При отсутствии возможности провести фиксацию гвоздем применяют П-образный шов.

Техника. После обнажения акромиального отростка и акромиальной части ключицы удаляют поврежденный диск. Отступя на 1,5 см от концов ключицы и акромиального отростка, просвер­ливают по два отверстия. Затем проводят толстую капроновую нить (лучше лавсановый шнур) в отверстие в ключице сверху вниз, а в акромиальном отростке снизу вверх. После вправления акромиального конца ключицы с гиперкоррекцией на 1/3 попереч­ника ее с натяжением нить завязывают (рис. ). Послеоперацион­ное лечение такое же, как и при фиксации гвоздем.

Вправлять вывихи ключицы сроком более 3 нед нет смысла: во-пер­вых, это травматичная операция, во-вторых, если даже уда­ется полностью вправить ключицу, в последующем, как правило, развивается деформирующий артроз акромиально-ключичного су­става, возникает боль, подвижность ограничивается и прихо­дится прибегать к резекции ключицы. Поэтому при застарелых вывихах выполняют косую резекцию акромиального конца клю­чицы так, чтобы был устранен контакт с акромиальным отро­стком, и конец ключицы не выстоял под кожей.

Вывихи грудинного конца ключицы. Вывихи грудинного конца ключицы происходят в результате действия силы на переднюю поверхность плеча. Чаще отмечаются передние вывихи и реже – задние.

Симптомы. При вывихе наблюдаются деформация в области грудино-ключичного сочленения и болезненность. При передних вывихах имеется подкожный выступ конца ключицы, при задних – западение. При пальпации определяют сместившийся конец ключицы. Диагноз уточняют рентгенологическим исследованием.

Лечение. Накладывают повязку Дезо. Пострадавшего направ­ляют в госпиталь или омедб для закрытого вправления или оперативного лечения. Цель операции – устранение смещения ключицы и удержание в правильном положении на период образования рубцов.

Закрытое вправление проводят под местным обезболиванием 15 мл 1% рас­твора новокаина. В положении больного сидя, ассистент упирается коленом в межлопаточную область и разводит плечи пострадавшего. При передних вывихах хирург надавливает на выстоящий конец ключицы. Вывих легко вправить, од­нако удержать ключицу трудно. Иммобилиза­цию выполняют 8-образной гипсовой повязкой в течение 5 – 6 нед.
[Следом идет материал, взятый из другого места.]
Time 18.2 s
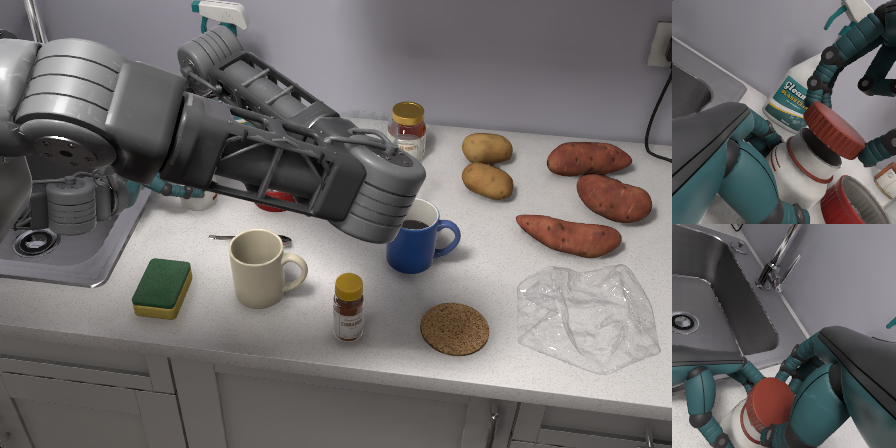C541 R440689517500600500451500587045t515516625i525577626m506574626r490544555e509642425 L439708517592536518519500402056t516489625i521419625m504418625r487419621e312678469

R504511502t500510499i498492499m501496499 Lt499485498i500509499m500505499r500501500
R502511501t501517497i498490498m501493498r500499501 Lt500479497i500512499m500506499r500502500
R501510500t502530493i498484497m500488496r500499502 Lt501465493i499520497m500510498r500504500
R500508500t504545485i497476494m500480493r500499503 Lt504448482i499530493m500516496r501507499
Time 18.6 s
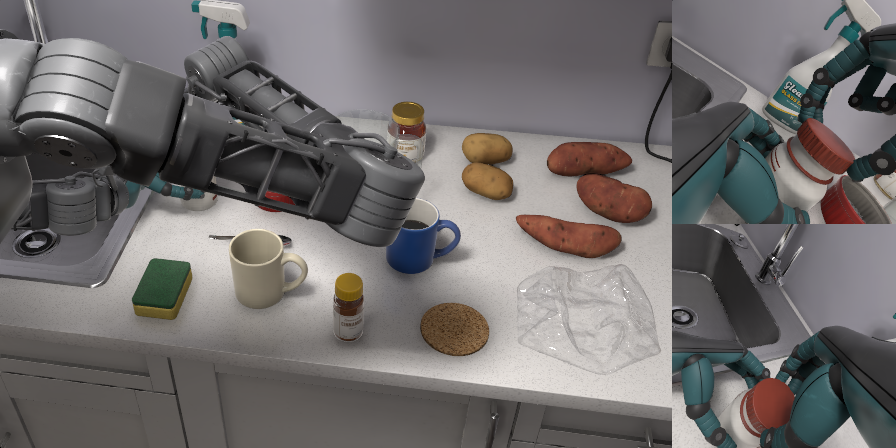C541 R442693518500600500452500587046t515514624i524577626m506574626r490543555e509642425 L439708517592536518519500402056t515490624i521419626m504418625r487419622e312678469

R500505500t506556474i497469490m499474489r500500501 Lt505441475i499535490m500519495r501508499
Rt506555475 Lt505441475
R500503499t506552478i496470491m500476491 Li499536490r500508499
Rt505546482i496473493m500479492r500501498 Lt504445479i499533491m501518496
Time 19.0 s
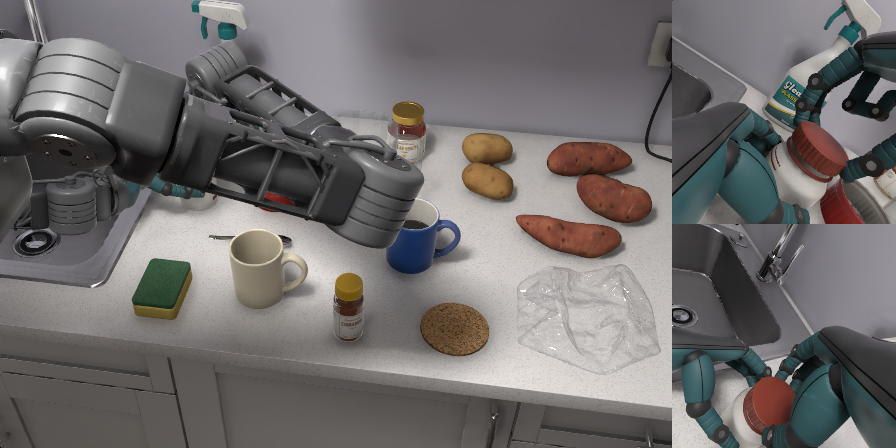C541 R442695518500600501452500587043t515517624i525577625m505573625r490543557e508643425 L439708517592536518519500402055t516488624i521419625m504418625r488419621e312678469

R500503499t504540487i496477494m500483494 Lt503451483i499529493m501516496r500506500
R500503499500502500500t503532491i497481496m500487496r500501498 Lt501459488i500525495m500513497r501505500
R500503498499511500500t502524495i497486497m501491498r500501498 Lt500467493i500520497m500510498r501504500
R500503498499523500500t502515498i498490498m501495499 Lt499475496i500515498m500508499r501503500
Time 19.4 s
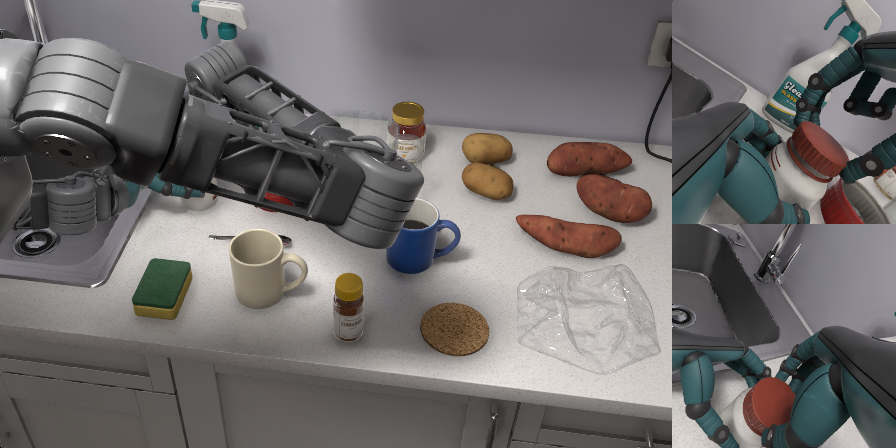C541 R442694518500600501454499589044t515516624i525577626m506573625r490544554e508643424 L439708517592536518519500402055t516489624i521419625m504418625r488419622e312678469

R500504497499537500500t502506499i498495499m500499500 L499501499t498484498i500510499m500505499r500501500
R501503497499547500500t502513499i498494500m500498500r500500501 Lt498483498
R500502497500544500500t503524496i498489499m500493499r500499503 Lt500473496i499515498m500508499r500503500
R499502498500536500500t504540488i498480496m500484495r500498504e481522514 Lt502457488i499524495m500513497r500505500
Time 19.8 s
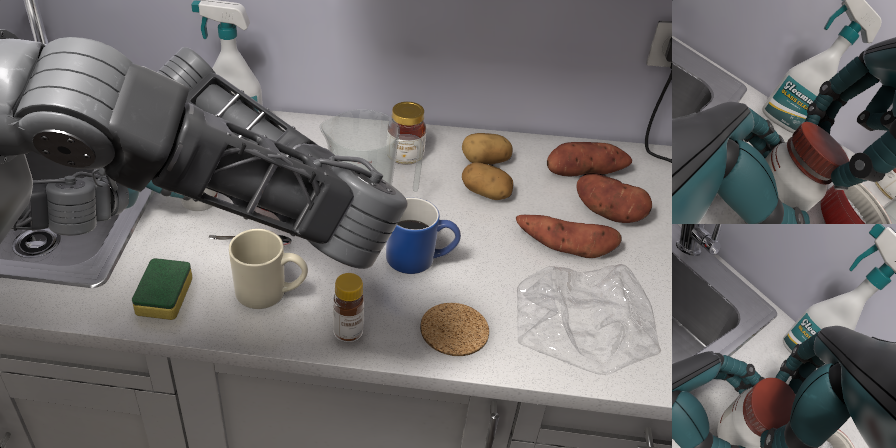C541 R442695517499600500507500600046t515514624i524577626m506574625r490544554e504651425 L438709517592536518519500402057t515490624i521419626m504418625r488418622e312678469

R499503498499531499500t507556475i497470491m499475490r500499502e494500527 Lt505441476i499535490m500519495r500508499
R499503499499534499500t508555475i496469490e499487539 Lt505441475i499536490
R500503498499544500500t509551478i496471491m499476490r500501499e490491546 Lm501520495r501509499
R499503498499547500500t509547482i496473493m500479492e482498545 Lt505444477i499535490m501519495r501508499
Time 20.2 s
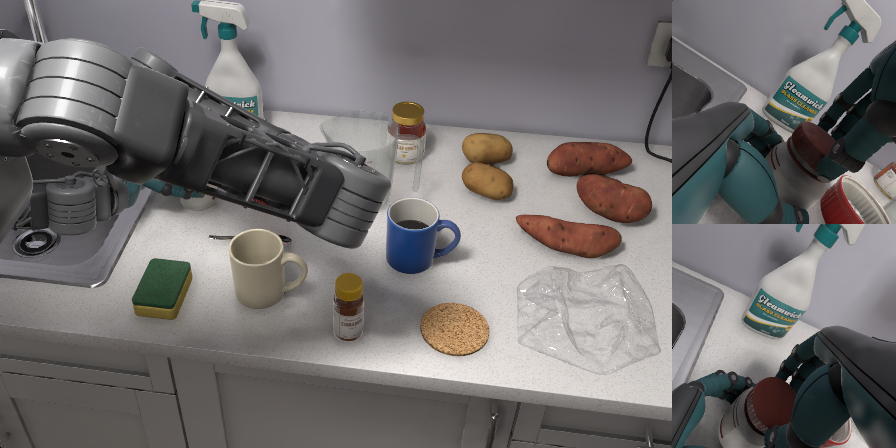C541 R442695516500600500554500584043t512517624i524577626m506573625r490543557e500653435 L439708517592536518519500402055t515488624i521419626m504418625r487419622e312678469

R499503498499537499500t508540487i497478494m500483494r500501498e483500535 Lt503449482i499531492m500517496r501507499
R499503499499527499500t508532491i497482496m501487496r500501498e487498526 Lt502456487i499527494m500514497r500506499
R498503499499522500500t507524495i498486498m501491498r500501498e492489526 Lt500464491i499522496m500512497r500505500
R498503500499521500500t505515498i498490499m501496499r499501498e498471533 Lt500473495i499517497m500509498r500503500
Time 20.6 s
При неудавшемся вправлении выполняют операцию.

Техника. Общее или местное обезболивание. Дугообразным разрезом кожи длиной 6—7 см над стернальным концом ключицы и рукояткой грудины обнажают сустав. Устанавливают в правильное положение грудинный конец клю­чицы. Наносят канал из рукоятки грудины в стернальный конец ключицы в косом направлении тонким шилом или ручной дрелью. Фик­сируют ключицу винтом длиной 5 см. Накладывают швы на разорванные связки. Конечность обездвиживают гипсовой повязкой Дезо в течение 3-4 нед. После снятия иммобилизации про­водят реабилитационное лечение.

Оперативное вправление ключицы может быть осуществлено и с применением П-образного шва.
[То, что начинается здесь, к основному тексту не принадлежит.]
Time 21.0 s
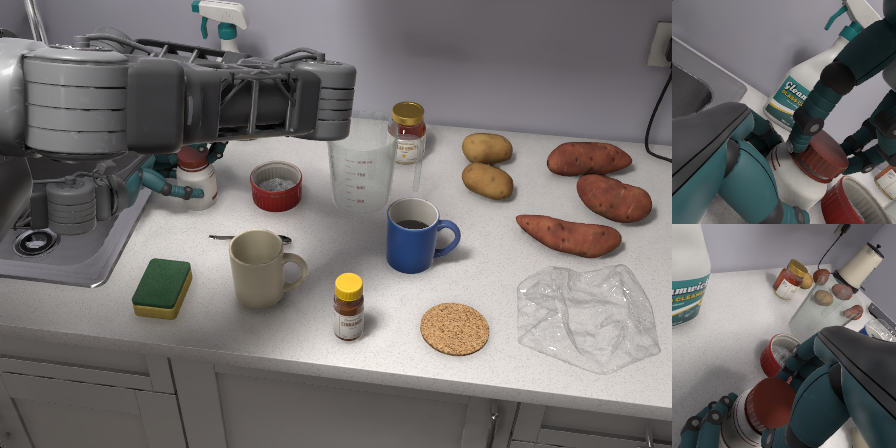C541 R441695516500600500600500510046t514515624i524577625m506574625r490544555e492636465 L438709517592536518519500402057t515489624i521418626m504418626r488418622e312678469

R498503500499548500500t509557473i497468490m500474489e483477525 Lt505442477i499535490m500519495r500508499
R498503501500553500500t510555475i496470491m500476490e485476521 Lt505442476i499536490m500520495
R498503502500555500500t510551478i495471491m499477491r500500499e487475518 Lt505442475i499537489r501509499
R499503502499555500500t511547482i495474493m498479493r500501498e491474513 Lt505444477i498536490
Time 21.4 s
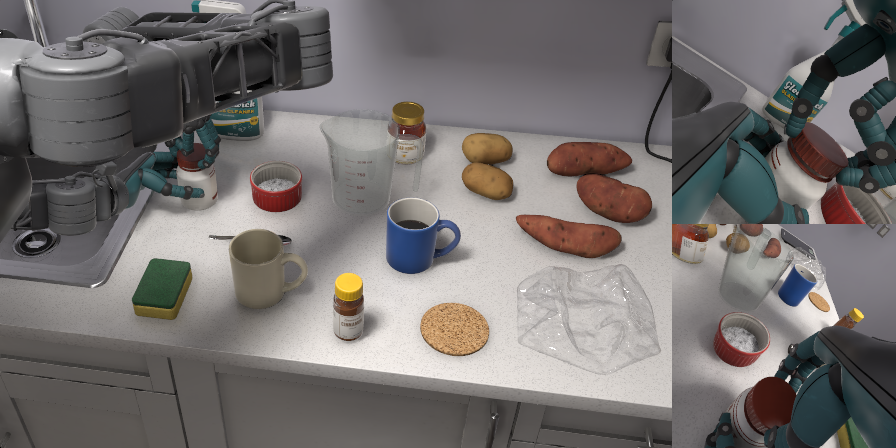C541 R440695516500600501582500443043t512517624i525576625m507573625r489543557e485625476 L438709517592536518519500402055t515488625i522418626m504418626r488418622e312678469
Операция Лоумена. После выделения грудинного конца ключицы и грудины, через их суставные поверхности просверли­вают каналы, через которые протягивают лавсановую нить. После натяжения нитей концы их завязывают на передней поверхности сустава. Иммобилизация гипсовой повяз­кой в течение 6 нед.
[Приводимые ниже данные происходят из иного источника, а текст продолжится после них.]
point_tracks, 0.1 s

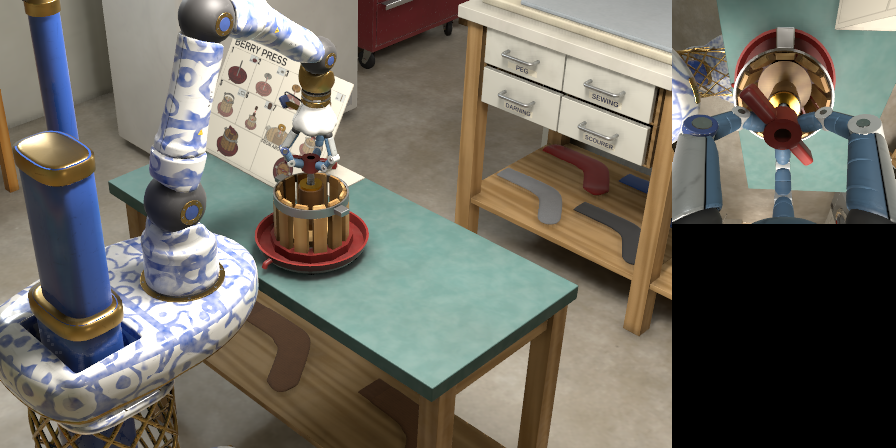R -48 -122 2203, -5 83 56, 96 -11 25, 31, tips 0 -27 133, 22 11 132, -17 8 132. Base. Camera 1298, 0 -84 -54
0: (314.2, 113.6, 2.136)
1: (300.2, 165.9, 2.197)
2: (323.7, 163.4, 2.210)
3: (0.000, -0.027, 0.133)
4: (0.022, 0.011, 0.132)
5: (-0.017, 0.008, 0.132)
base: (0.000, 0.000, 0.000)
Военно-врачебная экспертиза. При отсутствии осложнений после оперативного лечения вывихов ключицы военнослужащие годны к несению военной службы без ограничения. При застарелых вывихах военнослужащих срочной службы и лиц, поступающих в военные учебные заведения, признают негодными к военной службе. Степень годности офицеров определяют индивидуально.